Il caporalato fuori dai campi. I casi del Veneto – Nel report dell’Osservatorio Placido Rizzotto, si dà ampio spazio anche al Veneto e, in particolare alla provincia di Treviso. Non che manchino le storie di braccianti, anche minorenni, a cui era stata promessa una paga di 6 euro all’ora e un contratto regolare per lavorare nei vigneti, ma che hanno visto solo botte e minacce di morte, ma è anche un buon esempio per mostrare che il caporalato non si fa solo in agricoltura. D’altro canto, ad aprile scorso è stato chiesto il processo per nove cittadini cinesi che sfruttano operai nei laboratori tessili e del comparto calzaturiero di ditte con sedi tra i comuni di Altivole, Borso del Grappa e Asolo. Nello stesso mese, altre due operazioni sono state condotte in due laboratori finiti nel mirino della Finanza, anche per caporalato, a Istriana e in quattro aziende di Villorba.

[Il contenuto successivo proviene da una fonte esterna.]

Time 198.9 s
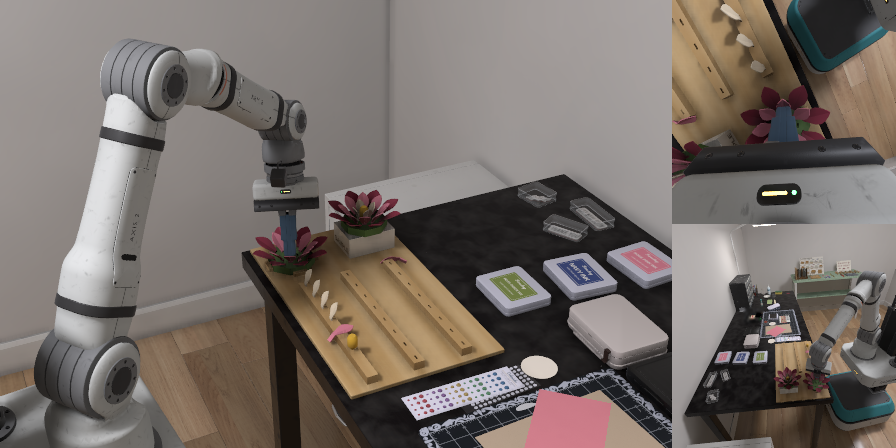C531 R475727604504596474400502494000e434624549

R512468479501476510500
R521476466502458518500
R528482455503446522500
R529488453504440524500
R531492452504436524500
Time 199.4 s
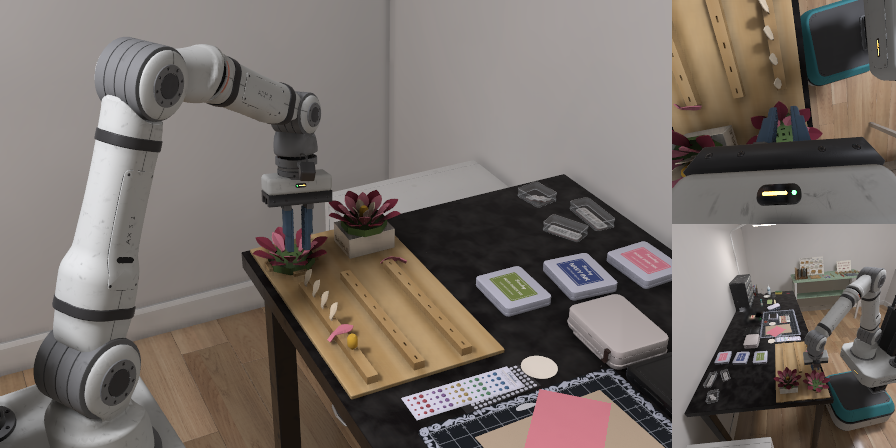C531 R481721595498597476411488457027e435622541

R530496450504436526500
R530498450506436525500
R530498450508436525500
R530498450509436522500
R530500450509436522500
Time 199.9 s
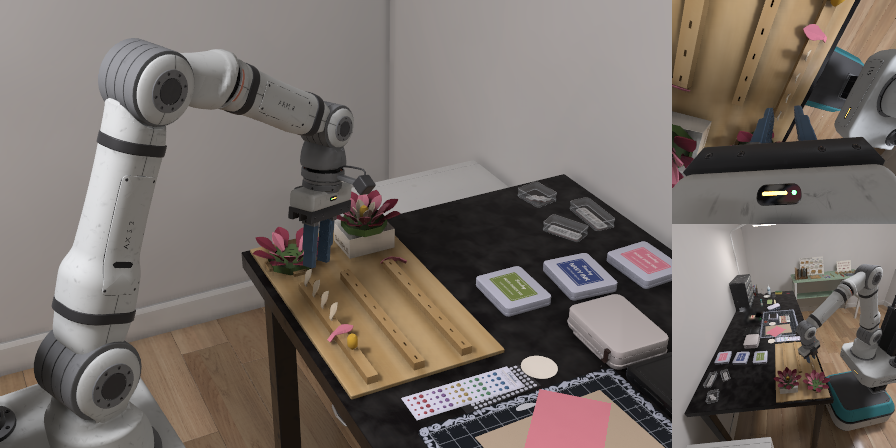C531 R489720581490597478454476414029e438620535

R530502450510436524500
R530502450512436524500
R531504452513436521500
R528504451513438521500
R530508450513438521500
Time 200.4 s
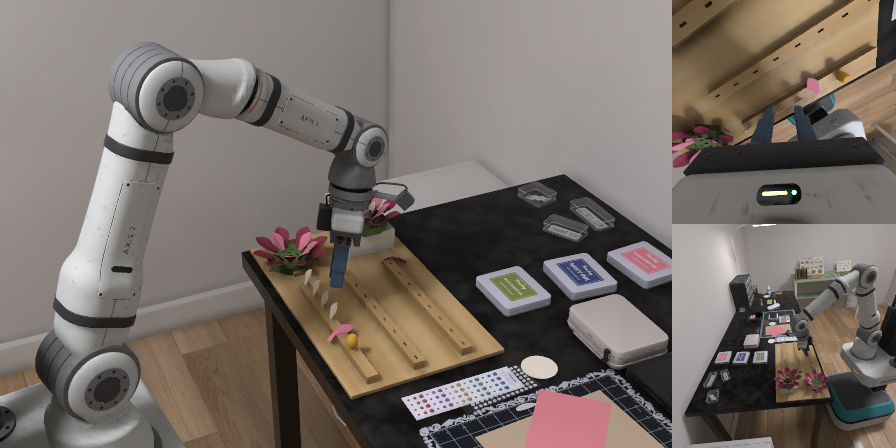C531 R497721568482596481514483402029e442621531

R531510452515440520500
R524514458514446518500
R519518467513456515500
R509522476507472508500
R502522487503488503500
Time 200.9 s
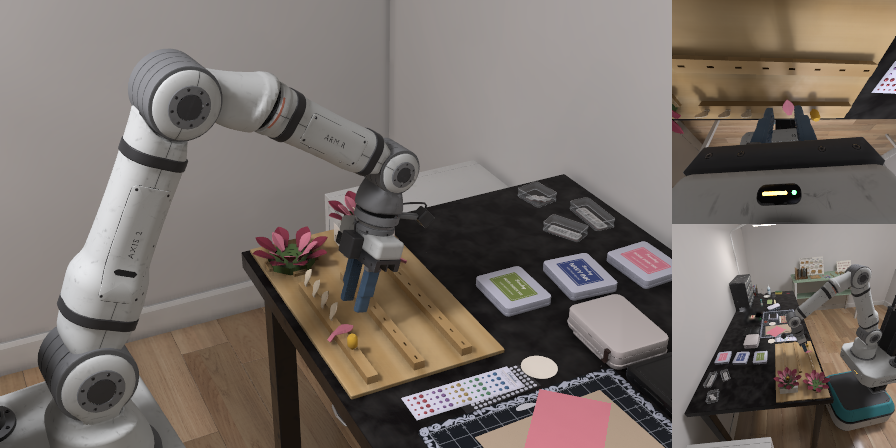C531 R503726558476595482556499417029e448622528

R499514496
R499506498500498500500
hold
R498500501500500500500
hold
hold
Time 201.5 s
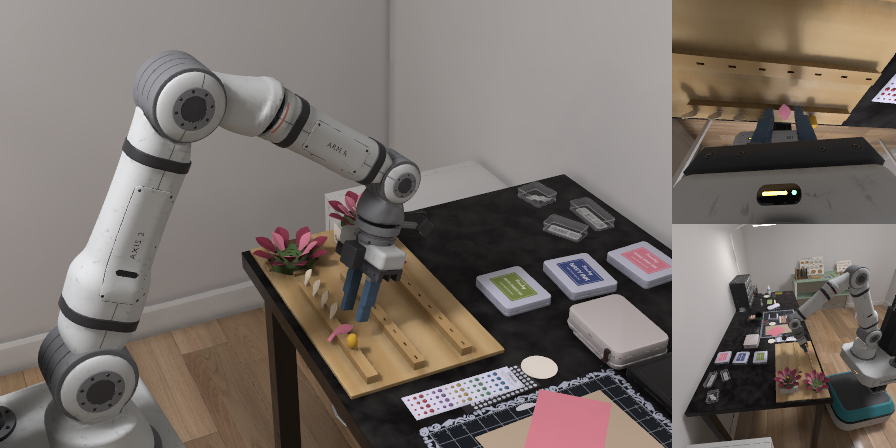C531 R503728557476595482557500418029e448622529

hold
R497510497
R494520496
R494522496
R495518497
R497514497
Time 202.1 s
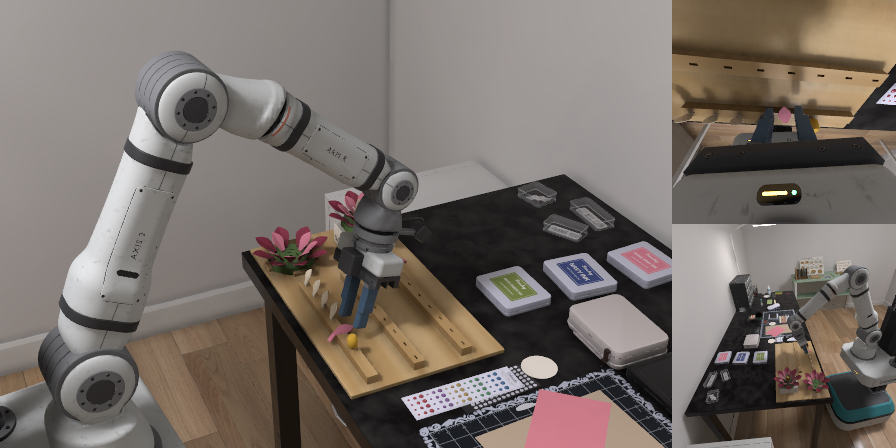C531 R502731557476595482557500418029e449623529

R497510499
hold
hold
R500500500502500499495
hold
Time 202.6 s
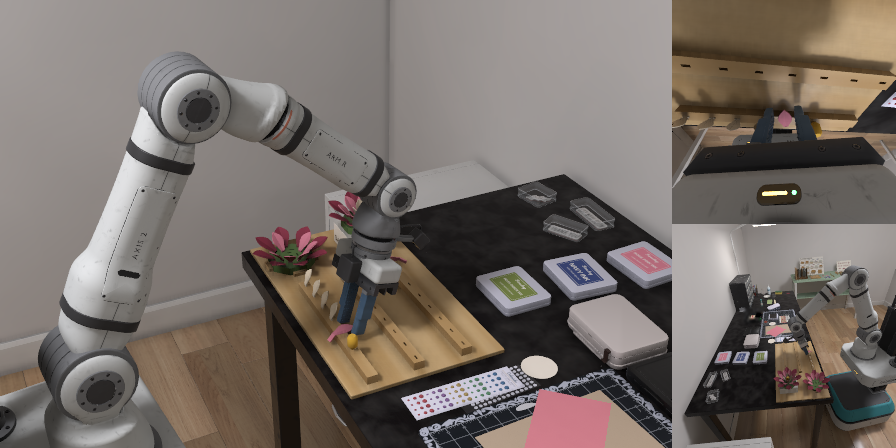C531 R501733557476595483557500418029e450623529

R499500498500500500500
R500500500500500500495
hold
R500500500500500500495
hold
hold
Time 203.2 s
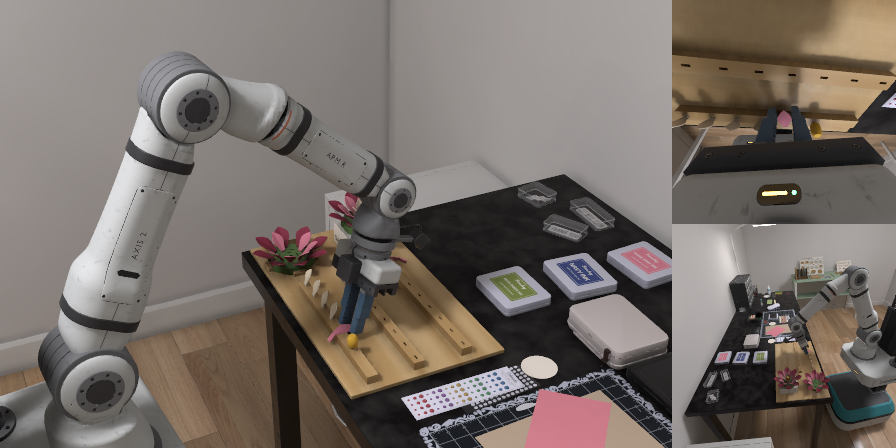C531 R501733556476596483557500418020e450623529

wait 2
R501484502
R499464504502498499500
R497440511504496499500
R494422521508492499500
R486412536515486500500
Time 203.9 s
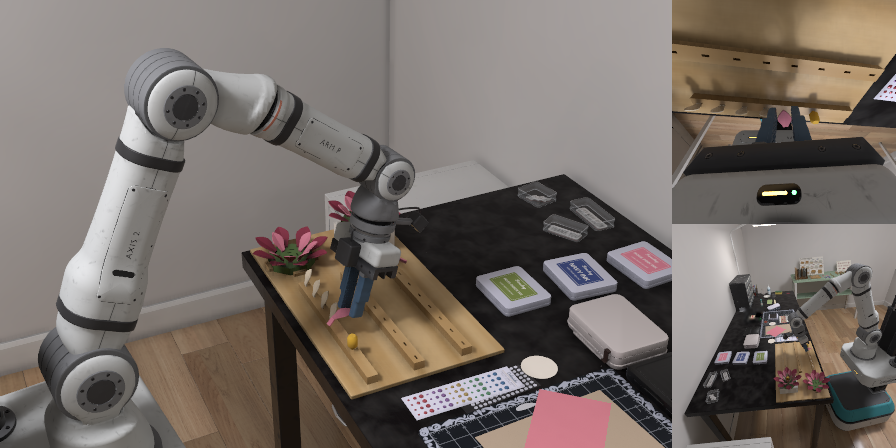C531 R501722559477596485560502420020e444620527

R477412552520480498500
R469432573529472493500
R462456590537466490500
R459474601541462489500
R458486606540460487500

Forse, però, il caso più emblematico resta quello di Grafica Veneta, l’azienda finita nella bufera a luglio 2021, quando 11 persone sono state arrestate per caporalato nei confronti di altrettanti lavoratori pakistani, sfruttati, picchiati, e costretti a turni di 12 ore al giorno, senza alcuna indennità. Né dignità.